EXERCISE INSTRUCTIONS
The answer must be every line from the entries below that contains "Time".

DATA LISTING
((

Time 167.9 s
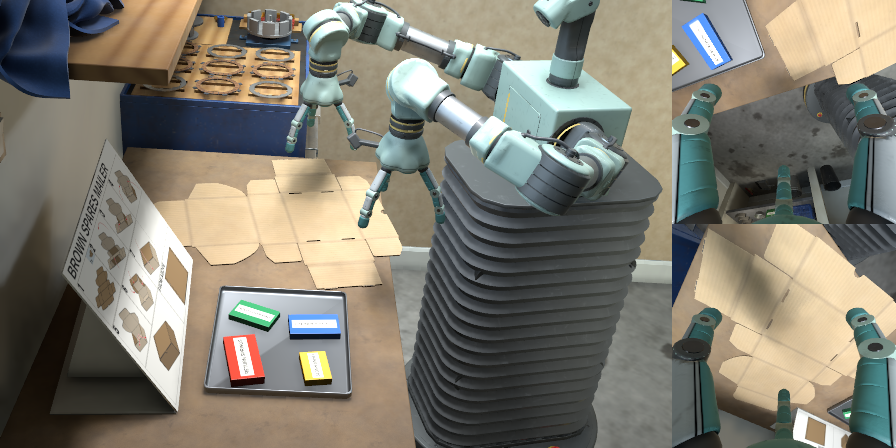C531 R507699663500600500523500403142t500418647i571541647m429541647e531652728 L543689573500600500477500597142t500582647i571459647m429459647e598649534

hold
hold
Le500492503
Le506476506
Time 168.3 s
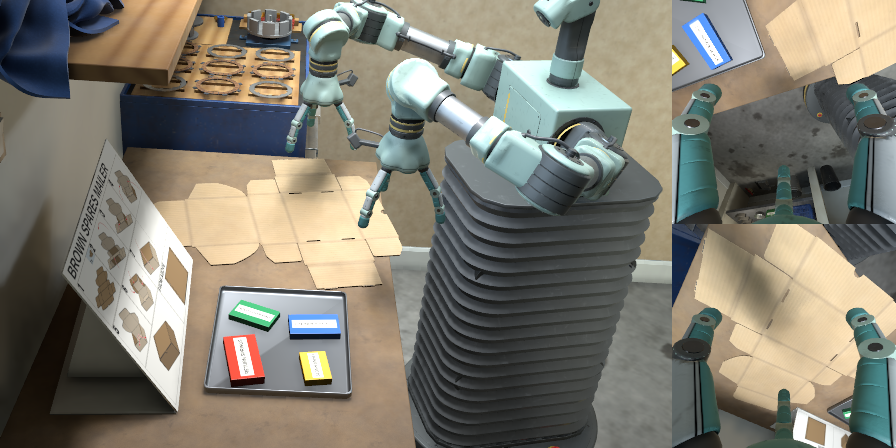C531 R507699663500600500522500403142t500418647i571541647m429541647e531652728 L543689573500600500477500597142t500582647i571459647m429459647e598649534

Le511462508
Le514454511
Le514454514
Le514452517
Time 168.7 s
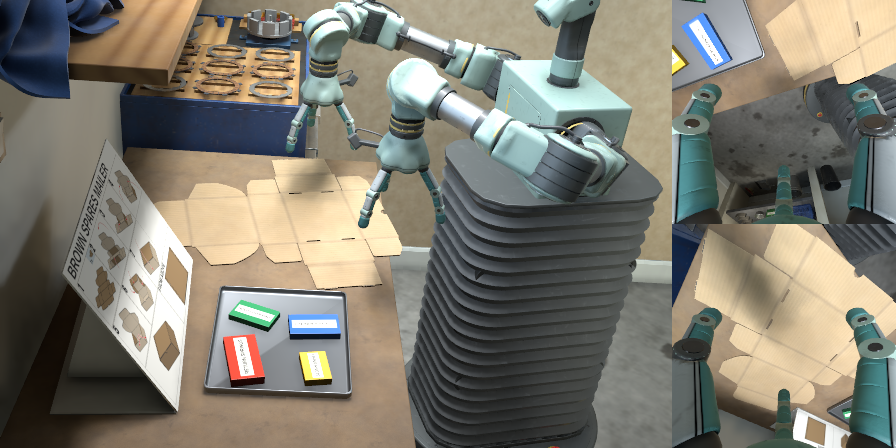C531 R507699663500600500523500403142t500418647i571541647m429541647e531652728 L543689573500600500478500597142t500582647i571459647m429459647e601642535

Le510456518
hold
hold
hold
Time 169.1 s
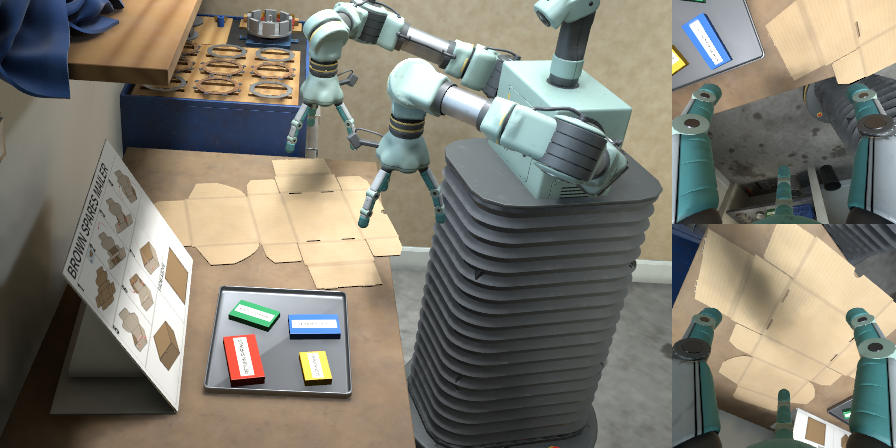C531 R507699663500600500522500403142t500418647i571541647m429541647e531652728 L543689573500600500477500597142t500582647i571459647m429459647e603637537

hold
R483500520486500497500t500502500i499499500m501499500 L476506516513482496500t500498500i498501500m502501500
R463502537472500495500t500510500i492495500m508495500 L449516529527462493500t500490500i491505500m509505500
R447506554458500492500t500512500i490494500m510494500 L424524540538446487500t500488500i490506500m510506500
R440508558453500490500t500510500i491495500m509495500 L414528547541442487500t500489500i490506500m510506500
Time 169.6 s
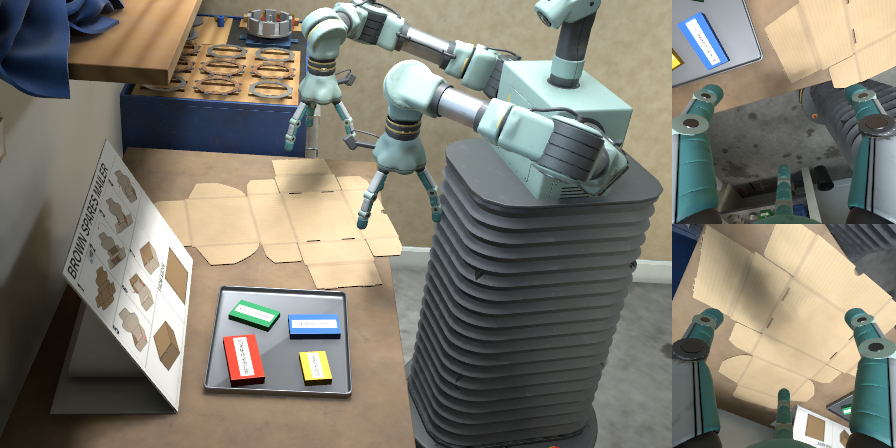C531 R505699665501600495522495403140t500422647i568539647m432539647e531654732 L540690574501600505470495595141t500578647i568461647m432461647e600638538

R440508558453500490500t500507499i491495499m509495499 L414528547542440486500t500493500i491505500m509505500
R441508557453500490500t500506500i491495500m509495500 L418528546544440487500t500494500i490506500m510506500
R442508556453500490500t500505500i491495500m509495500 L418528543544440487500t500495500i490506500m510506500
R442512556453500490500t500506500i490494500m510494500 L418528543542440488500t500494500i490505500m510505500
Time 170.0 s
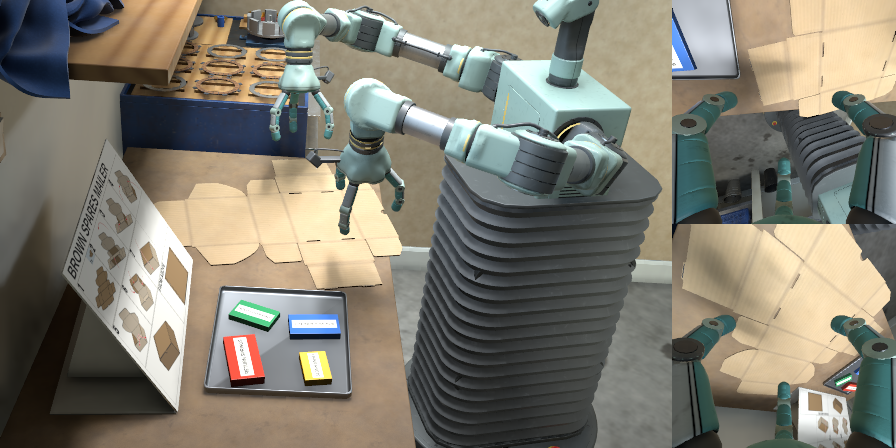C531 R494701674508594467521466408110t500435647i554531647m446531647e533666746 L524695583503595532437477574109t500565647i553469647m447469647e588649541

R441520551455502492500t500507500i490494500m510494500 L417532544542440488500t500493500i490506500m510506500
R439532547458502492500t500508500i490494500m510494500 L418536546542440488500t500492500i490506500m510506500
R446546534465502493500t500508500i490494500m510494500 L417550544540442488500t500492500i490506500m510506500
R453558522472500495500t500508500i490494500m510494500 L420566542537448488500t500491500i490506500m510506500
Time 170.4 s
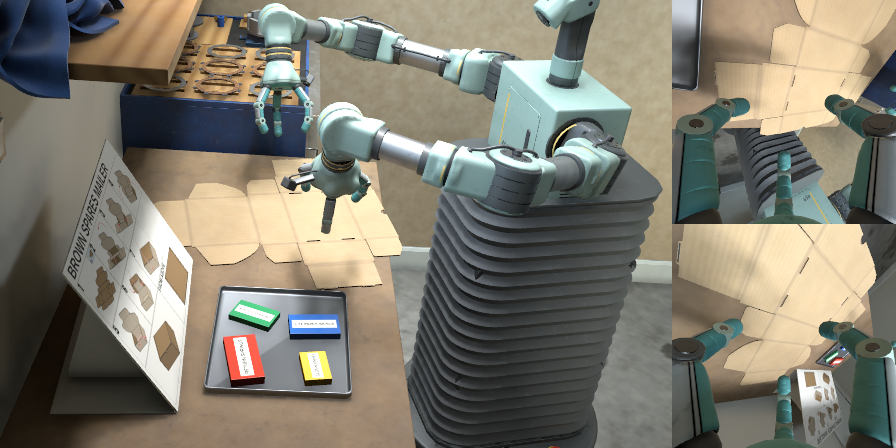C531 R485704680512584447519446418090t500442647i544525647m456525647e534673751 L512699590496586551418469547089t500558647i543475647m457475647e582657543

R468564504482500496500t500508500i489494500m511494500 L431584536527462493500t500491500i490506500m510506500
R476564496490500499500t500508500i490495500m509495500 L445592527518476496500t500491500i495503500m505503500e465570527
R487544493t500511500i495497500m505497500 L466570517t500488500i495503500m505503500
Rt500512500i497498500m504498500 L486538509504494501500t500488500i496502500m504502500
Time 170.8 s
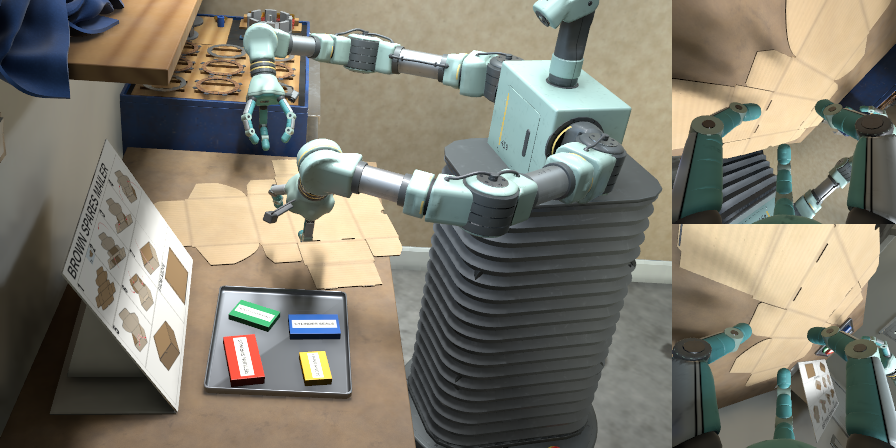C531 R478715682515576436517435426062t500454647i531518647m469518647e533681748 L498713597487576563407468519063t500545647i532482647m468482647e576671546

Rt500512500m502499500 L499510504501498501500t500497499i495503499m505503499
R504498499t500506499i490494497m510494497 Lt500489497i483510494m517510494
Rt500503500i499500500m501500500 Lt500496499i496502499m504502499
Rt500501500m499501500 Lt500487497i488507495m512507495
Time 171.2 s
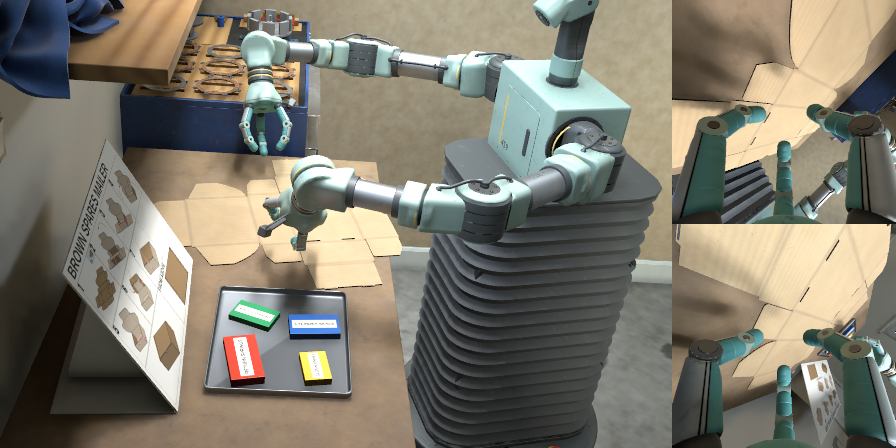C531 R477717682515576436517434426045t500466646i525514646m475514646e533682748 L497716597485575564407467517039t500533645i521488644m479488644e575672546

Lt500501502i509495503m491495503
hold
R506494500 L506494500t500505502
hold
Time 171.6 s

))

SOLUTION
Time 167.9 s
Time 168.3 s
Time 168.7 s
Time 169.1 s
Time 169.6 s
Time 170.0 s
Time 170.4 s
Time 170.8 s
Time 171.2 s
Time 171.6 s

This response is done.